- Born: Buchi Atuonwu 24 June 1964 (age 61) Kaduna, Nigeria
- Origin: Ikwuano, Abia State, Nigeria
- Genres: Gospel; Reggae music;
- Occupations: Singer; Songwriter; Reggae Artist; Poet;
- Labels: Loveworld Records; BIG TOONZ;
- Spouse: Jane Atuonwu

= Buchi Atuonwu =

Buchi Atuonwu (born 24 June 1964), better known as Buchi, is a Nigerian songwriter, author, poet, spoken words and reggae gospel artist. He started as a disc jockey in night clubs.

Buchi is part of Christ Embassy's LoveWorld Music and Arts Ministry.

== Early life and education ==
Buchi is a native of Abia state south-east Nigeria, but was born in Kaduna on 24 June 1964.

Education

He attended Methodist College Uzuakoli and Federal Government College, Enugu both in south-east Nigeria. Upon completion of his secondary school, Buchi gained admission to the University of Lagos in 1983 where he obtained a bachelor's degree in English Language and Literary Studies in three years. By 1988, he obtained a second degree and took up an appointment to lecture at the same institution while studying for his Ph.D.
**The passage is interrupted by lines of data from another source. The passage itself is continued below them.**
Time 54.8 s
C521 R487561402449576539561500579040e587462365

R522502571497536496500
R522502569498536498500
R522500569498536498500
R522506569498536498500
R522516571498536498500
Buchi continued in the University of Lagos as a lecturer until 1994 when he began actively writing literature, poetry and music.

Black Activism

During his stay at the university, Buchi's developed interest in black activism via a reggae club, and it progressively increased through the years. This evolution was prompted by his exposure to ideologies during a presentation by Oliver Thambo and representatives of the African National Congress (ANC) from South Africa during the club's enlightening exhibition centered on the theme of "Apartheid in South Africa". This contributed to his exploration of literature authored by prominent black activists such as Dennis Bruts, Wole Soyinka and Muta Baruka, and it contributed to Buchi's connection with reggae music. This connection was rooted in the perception of reggae as a medium to articulate opposition against oppression. This led him to join one of the campus confraternities, which, during that period, positioned themselves as proponents of anti-oppression initiatives.

== Music ==
1999 was his breakout year. Buchi began his musical career as a Disc Jockey at an 80s popular Night Club called Floating Bukka, which was in a docked vessel at the Marina, Lagos Island. He was invited to join the gig by Ras Kimono.

== Personal life ==
He has lived most of his life in Lagos. He is married to Jane Atuonwu. He has four children all of which have featured on his musical project at various times. He released a song 'Normally' on his 8th Album titled, 'Normally' which featured all his children. Buchi's past has helped to set his present in motion. He was a lecturer in UNILAG during the day and was a DJ at night. He is still pursuing a Doctorate Degree in Semantics and Social Linguistics at Unilag. buchi became a Christian in 1992 he used to be a smoker but the last time he smoked was 30 December 1992 after he gave his life to Christ.

==Albums==
Buchi has released 8 Studio albums and two books. The audio albums are as follows:
- 1999 - These Days
- 2002 - So Beatutiful
- 2005 - What A Life
- 2008 - Sounds Of Life
- 2011 - Judah
- 2014 - I See
- 2017 - Red, Gold & Green
- 2020 - 11:59

== Books ==
- Cease Fire: The book is about Campus cultism which he was involved in during his university days.